La Golden Power è una norma da tempo presente all’interno del nostro ordinamento, e recentemente tornata alla ribalta come strumento “difensivo” che il governo vorrebbe adottare per poter difendere le aziende italiane quotate in Borsa dagli attacchi internazionali e, sostanzialmente, dal rischio che possano essere depredate da operatori stranieri.
Cerchiamo allora di comprendere più nel dettaglio cos’è e come funziona la Golden Power, e in che modo l’esecutivo intende esercitarla per poter tutelare gli interessi nazionali.
Cos’è la Golden Power
La Golden Power è un diritto di veto – già riconosciuto nel nostro ordinamento – che spetta al governo italiano nell’ipotesi di operazioni di acquisizione di quote azionari di aziende strategiche per l’economia nazionale.
La novità determinata dal recente intervento dell’esecutivo non è dunque legato all’esistenza “tecnica” di tale previsione, bensì alla possibilità di ampliare l’intervento della Golden Power a più settori. Mentre prima questa clausola era esercitabile solo per pochi settori, come quelli legati alla difesa, all’energia, ai trasporti e alle comunicazioni, oggi sarà possibile esercitare la Golden Power anche nei confronti di aziende che operano nei settori delle assicurazioni, del credito, della finanza, dell’acqua, della salute e della sicurezza informatica.
Come funziona la Golden Power
Come abbiamo già rammentato qualche riga fa, l’obiettivo della Golden Power è quello di fornire un pronto supporto a quelle aziende italiane operante nei settori meritevoli di tutela, che sono a rischio di “scalata ostile” dall’estero, intendendo per tale anche un operatore del mercato unico europeo. Nell’ipotesi di questi tentativi, infatti, il governo potrà esercitare i propri opponendosi alle operazioni speculative sulle società target, sia andando a negare il compimento della transazione, sia cercando di concordare delle condizioni che dovranno essere rispettate per poter formalizzare la transazione stessa.

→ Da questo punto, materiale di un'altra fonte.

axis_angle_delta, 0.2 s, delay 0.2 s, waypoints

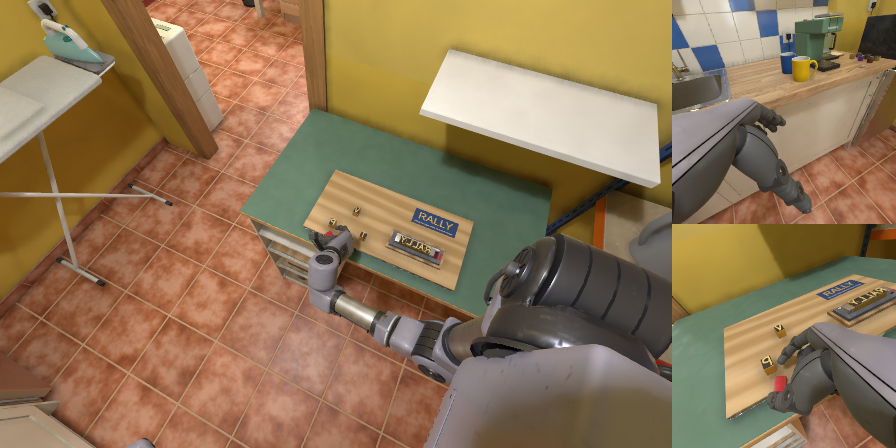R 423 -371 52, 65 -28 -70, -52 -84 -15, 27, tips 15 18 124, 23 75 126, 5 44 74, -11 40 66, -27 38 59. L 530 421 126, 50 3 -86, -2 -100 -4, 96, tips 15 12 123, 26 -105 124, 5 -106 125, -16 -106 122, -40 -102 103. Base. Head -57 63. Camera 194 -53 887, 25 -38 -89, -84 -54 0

Nel far ciò il governo ha ampio margine di manovra, ma dovrà pur sempre seguire il criterio dell’interesse generale. Pertanto, se l’acquirente dall’estero è un’impresa che con le sue azioni potrebbe generare un pregiudizio per la comunità, allora il governo potrà intervenire per bloccarla nel rispetto della normativa europea per la concorrenza.